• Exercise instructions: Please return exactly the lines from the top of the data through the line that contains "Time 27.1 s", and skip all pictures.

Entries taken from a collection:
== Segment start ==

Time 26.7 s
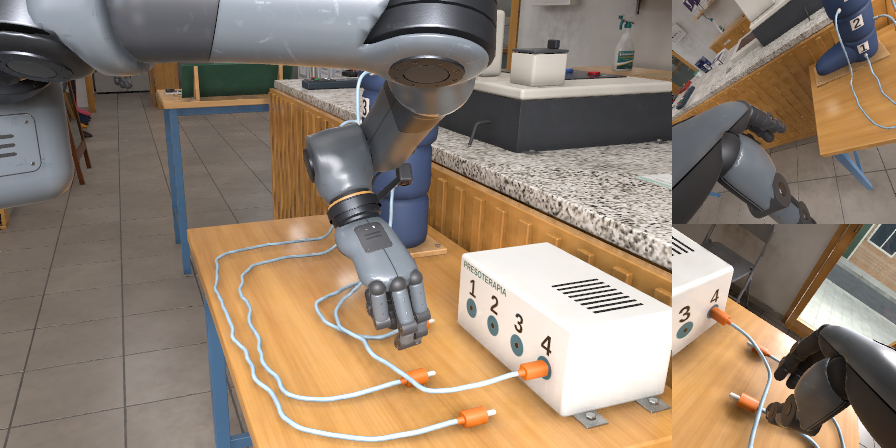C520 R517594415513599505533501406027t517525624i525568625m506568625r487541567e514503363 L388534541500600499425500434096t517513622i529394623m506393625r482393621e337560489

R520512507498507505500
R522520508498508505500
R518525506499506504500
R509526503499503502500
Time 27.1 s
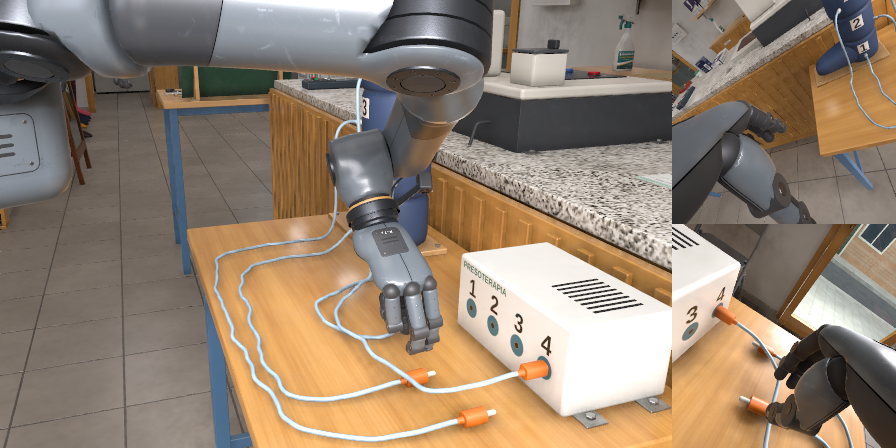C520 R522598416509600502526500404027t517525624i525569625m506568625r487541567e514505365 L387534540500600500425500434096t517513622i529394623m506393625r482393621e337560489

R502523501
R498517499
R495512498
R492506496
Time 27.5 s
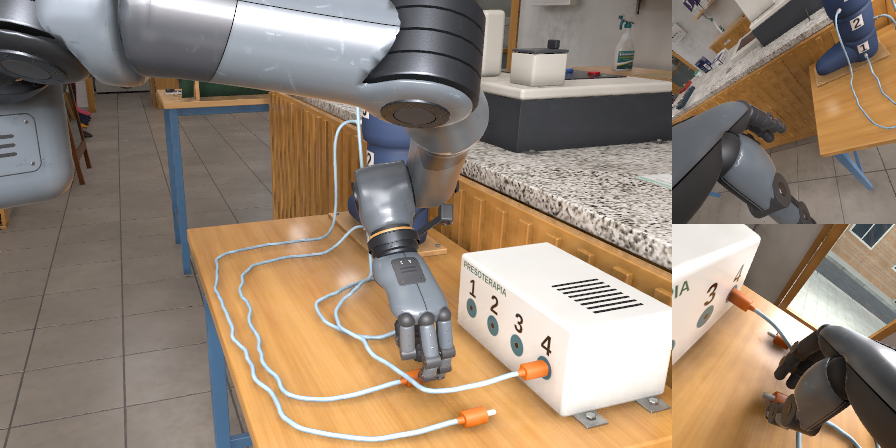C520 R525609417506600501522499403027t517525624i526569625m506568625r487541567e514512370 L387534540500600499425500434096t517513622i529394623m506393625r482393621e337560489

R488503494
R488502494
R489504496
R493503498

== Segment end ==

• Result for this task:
Time 26.7 s
C520 R517594415513599505533501406027t517525624i525568625m506568625r487541567e514503363 L388534541500600499425500434096t517513622i529394623m506393625r482393621e337560489

R520512507498507505500
R522520508498508505500
R518525506499506504500
R509526503499503502500
Time 27.1 s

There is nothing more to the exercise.